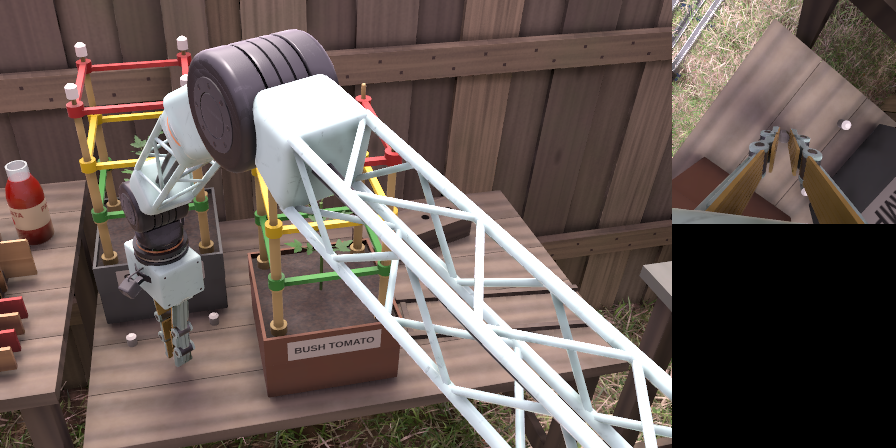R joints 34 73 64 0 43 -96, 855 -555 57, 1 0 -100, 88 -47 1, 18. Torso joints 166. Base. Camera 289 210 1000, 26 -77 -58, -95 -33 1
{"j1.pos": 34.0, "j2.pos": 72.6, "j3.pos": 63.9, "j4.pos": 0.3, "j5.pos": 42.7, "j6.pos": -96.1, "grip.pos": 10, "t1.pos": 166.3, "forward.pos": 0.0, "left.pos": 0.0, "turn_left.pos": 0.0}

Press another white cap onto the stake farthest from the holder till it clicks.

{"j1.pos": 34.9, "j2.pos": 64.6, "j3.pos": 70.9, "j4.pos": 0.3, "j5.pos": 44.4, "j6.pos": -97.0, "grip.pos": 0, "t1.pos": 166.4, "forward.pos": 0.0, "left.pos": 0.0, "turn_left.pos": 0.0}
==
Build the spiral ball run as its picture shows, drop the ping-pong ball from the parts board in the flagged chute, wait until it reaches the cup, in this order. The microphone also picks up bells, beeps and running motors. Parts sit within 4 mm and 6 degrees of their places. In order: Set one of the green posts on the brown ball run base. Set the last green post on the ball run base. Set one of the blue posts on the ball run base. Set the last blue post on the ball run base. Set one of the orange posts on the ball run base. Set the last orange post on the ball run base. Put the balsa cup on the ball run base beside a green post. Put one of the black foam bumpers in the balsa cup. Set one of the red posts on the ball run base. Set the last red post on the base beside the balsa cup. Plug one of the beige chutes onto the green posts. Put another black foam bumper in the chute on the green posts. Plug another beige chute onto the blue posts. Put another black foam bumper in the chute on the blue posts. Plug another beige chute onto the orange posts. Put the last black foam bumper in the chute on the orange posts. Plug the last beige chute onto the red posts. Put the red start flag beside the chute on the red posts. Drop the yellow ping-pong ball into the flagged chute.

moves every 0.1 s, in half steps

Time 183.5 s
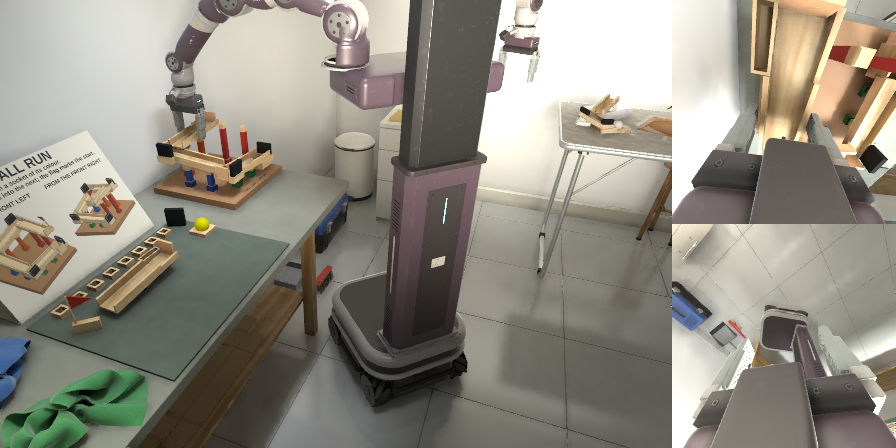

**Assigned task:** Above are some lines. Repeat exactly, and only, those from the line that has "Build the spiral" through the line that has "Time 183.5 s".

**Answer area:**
Build the spiral ball run as its picture shows, drop the ping-pong ball from the parts board in the flagged chute, wait until it reaches the cup, in this order. The microphone also picks up bells, beeps and running motors. Parts sit within 4 mm and 6 degrees of their places. In order: Set one of the green posts on the brown ball run base. Set the last green post on the ball run base. Set one of the blue posts on the ball run base. Set the last blue post on the ball run base. Set one of the orange posts on the ball run base. Set the last orange post on the ball run base. Put the balsa cup on the ball run base beside a green post. Put one of the black foam bumpers in the balsa cup. Set one of the red posts on the ball run base. Set the last red post on the base beside the balsa cup. Plug one of the beige chutes onto the green posts. Put another black foam bumper in the chute on the green posts. Plug another beige chute onto the blue posts. Put another black foam bumper in the chute on the blue posts. Plug another beige chute onto the orange posts. Put the last black foam bumper in the chute on the orange posts. Plug the last beige chute onto the red posts. Put the red start flag beside the chute on the red posts. Drop the yellow ping-pong ball into the flagged chute.

moves every 0.1 s, in half steps

Time 183.5 s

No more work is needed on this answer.